The National Hospice and Palliative Care Organization of the United States supports National Healthcare Decisions Day. According to the organisation: “Advance care planning involves making future healthcare decisions that include much more than deciding what care you would or would not want; it starts with expressing preferences, clarifying values, identifying health care preferences and selecting an agent to express healthcare decisions if you are unable to speak for yourself.”
In many countries, there is resistance or a lack of knowledge or awareness in relation to the idea of Advance Care Planning. This may be a result of living in a ‘death-denying society’, or due to avoidance of telling the truth about illness in an attempt to protect family members.
Stephen Connor, Worldwide Hospice Palliative Care Alliance senior fellow, has noted that avoidance of the truth to protect family members is more of a psychological than a cultural issue, and points out that every country has had or will have to go through some sort of change in this attitude over time.

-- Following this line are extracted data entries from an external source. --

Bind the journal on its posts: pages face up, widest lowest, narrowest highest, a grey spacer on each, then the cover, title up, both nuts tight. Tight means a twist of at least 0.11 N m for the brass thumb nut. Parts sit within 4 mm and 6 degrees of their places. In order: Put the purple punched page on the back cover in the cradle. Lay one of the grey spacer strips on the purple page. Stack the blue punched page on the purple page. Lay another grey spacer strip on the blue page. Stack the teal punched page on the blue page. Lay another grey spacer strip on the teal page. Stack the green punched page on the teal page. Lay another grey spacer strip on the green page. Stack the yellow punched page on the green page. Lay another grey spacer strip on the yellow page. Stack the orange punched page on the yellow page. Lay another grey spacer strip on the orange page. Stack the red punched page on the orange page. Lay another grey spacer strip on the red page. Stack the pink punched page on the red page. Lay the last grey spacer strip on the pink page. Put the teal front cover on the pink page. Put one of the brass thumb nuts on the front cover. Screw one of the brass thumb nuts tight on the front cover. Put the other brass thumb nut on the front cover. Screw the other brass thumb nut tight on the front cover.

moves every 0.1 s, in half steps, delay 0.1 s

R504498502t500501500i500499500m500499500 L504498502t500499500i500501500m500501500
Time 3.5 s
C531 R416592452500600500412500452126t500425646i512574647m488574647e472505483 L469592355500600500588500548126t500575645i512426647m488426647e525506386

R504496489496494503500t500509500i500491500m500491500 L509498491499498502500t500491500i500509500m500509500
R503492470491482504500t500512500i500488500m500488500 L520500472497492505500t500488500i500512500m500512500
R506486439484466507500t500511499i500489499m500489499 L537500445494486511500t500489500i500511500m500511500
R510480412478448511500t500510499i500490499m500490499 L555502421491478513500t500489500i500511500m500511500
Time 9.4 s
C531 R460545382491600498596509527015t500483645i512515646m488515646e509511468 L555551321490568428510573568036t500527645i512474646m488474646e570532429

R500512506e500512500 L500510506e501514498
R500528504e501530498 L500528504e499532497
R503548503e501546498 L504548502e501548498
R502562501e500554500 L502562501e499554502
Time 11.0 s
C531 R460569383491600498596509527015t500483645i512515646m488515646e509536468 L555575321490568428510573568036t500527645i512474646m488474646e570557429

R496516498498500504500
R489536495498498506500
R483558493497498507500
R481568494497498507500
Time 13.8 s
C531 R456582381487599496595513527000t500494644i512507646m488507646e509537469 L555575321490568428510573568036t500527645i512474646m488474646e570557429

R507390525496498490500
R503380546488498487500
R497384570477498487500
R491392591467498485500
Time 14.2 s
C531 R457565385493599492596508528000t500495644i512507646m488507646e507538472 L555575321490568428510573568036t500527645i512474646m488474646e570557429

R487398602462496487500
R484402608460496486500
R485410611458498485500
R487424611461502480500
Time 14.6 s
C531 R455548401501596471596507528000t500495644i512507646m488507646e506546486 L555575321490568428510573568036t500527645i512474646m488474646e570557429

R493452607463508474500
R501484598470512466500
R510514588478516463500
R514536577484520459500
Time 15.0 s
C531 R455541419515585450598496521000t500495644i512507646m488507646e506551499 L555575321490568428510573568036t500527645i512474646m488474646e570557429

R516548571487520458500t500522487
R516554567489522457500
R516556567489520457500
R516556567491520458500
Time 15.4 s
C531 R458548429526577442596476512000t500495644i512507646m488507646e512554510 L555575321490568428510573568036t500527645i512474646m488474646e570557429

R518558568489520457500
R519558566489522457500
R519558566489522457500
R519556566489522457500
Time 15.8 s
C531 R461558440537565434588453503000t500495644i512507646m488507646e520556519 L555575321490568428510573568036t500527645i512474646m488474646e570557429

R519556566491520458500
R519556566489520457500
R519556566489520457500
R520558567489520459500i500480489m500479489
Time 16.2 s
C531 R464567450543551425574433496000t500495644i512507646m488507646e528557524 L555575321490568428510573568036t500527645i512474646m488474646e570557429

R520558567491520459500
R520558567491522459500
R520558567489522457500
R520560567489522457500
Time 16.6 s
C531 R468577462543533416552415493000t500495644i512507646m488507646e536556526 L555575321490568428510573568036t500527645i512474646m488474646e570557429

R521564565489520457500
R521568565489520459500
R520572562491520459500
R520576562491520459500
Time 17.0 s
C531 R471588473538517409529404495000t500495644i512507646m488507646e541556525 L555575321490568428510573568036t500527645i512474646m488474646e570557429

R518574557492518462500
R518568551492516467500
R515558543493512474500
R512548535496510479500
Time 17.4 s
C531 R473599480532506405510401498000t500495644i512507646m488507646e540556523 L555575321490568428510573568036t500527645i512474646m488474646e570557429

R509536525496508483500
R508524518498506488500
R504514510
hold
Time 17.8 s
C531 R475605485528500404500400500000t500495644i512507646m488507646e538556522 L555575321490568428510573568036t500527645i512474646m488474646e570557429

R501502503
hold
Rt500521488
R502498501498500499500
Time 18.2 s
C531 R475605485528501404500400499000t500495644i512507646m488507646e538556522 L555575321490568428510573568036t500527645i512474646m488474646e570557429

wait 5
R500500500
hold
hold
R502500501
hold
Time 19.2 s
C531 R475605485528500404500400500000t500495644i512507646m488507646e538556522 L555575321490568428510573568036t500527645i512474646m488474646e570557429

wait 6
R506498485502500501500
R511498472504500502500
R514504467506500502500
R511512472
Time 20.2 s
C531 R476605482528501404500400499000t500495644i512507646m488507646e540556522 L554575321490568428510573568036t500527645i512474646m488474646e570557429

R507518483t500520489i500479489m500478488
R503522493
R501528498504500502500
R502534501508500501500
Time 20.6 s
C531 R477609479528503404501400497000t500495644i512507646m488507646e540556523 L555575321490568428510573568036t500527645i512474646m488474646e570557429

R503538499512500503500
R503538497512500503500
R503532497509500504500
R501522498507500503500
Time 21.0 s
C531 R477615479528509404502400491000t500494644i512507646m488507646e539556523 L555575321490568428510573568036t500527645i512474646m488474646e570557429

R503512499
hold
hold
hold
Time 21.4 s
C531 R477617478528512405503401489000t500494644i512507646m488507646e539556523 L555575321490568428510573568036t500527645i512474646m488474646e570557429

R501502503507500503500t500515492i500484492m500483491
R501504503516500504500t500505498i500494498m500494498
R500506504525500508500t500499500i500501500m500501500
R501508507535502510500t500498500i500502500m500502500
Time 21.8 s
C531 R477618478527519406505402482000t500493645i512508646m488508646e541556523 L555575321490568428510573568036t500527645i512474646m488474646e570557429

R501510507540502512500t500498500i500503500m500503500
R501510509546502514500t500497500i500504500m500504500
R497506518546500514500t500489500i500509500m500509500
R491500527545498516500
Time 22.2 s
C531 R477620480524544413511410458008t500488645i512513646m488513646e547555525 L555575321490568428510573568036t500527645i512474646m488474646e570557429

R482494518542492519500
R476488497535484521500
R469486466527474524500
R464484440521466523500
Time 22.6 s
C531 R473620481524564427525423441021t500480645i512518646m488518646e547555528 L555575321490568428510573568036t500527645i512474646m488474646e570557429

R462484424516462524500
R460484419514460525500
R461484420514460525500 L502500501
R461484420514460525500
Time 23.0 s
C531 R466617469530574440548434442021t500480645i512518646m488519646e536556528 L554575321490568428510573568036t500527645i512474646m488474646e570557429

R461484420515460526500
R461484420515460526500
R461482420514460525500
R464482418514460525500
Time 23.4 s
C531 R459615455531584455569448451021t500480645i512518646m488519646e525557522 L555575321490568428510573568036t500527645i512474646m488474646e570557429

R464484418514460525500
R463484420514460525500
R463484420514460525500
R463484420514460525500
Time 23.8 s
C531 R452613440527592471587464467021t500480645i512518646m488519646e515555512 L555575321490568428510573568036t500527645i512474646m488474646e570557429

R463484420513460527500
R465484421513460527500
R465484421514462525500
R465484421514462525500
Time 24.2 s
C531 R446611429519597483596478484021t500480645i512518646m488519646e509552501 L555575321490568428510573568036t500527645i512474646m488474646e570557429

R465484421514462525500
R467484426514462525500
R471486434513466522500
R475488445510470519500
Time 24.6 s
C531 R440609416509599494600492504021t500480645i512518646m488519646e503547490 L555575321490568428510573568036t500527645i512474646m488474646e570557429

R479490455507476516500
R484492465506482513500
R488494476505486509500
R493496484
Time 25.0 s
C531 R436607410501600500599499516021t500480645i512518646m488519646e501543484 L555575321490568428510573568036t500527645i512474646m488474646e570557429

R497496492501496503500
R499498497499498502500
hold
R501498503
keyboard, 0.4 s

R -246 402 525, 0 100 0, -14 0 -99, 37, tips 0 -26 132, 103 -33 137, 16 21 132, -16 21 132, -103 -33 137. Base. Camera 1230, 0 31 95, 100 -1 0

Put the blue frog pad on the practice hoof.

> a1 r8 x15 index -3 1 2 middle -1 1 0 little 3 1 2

Japan, for instance, used to be thought of as one of the least truth telling societies, but there are now many active efforts for the public to deal with truth telling, death acceptance and Advance Care Planning as part of caring for an elderly population.
In Spain, the previously unfamiliar concept of Advance Care Planning is being introduced through a systematic project. This is being implemented in the Catalonia region by the Catalan Department of Health and the WHO Collaborating Centre for Palliative Care at the Catalan Institute of Oncology, along with the Chair of Palliative Care at the University of Vic (Barcelona).
The project forms part of the Program for the Comprehensive and Integrated Care for Persons with Advanced Chronic Conditions, and aims to identify and provide timely care to patients with advanced chronic conditions in the community. It consists of a model designed by experts in the field, the elaboration of training material, and the implementation in all settings of care, focused in primary care and nursing homes.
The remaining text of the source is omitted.